As per the given question,
α + β + γ = – b/a = 2/1
αβ + βγ + γα = c/a = -7/1
αβγ = – d/a = -14/1
Thus, from above three expressions we get the values of coefficient of polynomial.
a = 1, b = -2, c = -7, d = 14
Hence, the cubic polynomial is x³– 2x² – 7x + 14

3. If the zeroes of the polynomial x³-3x²+x+1 are a – b, a, a + b, find a and b.

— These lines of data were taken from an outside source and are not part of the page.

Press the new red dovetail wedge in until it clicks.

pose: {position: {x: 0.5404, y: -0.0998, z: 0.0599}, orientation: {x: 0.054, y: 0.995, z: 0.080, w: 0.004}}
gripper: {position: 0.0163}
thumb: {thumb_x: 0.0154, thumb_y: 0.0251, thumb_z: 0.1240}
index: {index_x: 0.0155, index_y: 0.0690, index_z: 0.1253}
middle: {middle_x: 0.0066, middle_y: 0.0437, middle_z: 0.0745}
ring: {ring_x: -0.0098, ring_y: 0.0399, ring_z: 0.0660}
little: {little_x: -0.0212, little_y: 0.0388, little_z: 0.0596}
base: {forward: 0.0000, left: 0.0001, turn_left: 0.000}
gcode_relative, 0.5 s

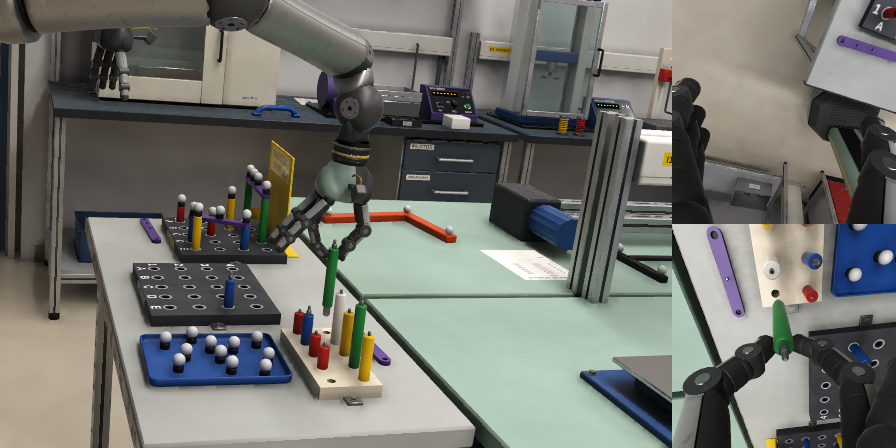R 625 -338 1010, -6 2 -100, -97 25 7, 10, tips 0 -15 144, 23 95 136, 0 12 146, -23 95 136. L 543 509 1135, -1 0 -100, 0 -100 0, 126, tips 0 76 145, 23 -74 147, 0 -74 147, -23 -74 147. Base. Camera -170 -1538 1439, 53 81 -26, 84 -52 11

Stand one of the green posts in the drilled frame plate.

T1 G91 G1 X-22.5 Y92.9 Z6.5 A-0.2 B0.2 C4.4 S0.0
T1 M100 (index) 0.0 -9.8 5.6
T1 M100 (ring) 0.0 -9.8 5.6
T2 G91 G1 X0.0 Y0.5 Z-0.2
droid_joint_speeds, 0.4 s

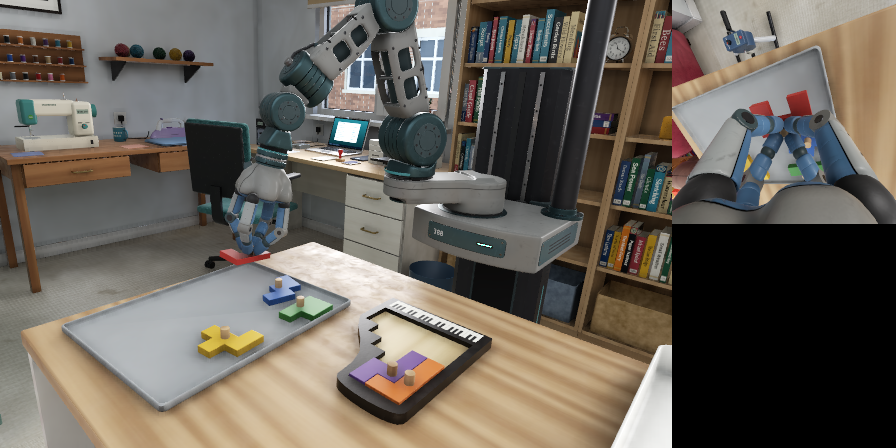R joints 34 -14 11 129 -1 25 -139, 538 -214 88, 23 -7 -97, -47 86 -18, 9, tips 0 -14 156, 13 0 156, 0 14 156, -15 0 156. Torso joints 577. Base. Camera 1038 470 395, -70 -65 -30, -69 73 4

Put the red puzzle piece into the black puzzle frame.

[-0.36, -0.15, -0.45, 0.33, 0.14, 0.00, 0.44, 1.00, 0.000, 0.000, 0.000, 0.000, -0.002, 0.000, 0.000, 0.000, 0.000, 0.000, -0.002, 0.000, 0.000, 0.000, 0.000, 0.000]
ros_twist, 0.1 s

Solution: We are given with the polynomial here,
p(x) = x³– 3x² + x + 1
And zeroes are given as a – b, a, a + b
Now, comparing the given polynomial with general expression, we get;
∴px³+ qx² + rx + s = x³– 3x² + x + 1
p = 1, q = -3, r = 1 and s = 1
Sum of zeroes = a – b + a + a + b
-s/p = 1 – b²
Putting the values q and p.
-(- 3)/1 = 3a
a = 1
Thus, the zeroes are 1- b, 1, 1 + b.
Now, product of zeroes = 1(1 – b)(1 + b)
-s/p = 1 – b²
-1/1 = 1 – b²
b² = 1 + 1 = 2
b = ±√2
Hence,1 – √2, 1 ,1 + √2 are the zeroes of x³– 3x² + x + 1.

4. If two zeroes of the polynomial x⁴– 6x³– 26x² +138x – 35 are 2 ±√3, find other zeroes.

Solution: Since this is a polynomial equation of degree 4, hence there will be total 4 roots.
Let f(x) = x⁴– 6x³– 26x² + 138x – 35
Since 2 + √3 and 2 – √3 are zeroes of given polynomial f(x).
∴ [x − (2 + √3)] [x − (2 – √3)] = 0
(x − 2 − √3)(x − 2 + √3) = 0
On multiplying the above equation we get,
x²– 4x + 1, this is a factor of a given polynomial f(x).
Now, if we will divide f(x) by g(x), the quotient will also be a factor of f(x) and the remainder will be 0.

So, x⁴ – 6x³– 26x² + 138x – 35 = (x²– 4x + 1)(x² – 2x − 35)
Now, on further factorizing (x² – 2x − 35) we get,
x²– (7 − 5)x − 35 = x²– 7x + 5x + 35 = 0
x(x −7) + 5(x − 7) = 0
(x + 5)(x − 7) = 0
So, its zeroes are given by:
x= − 5 and x = 7.
Therefore, all four zeroes of given polynomial equation are: 2 + √3 , 2 – √3, −5 and 7.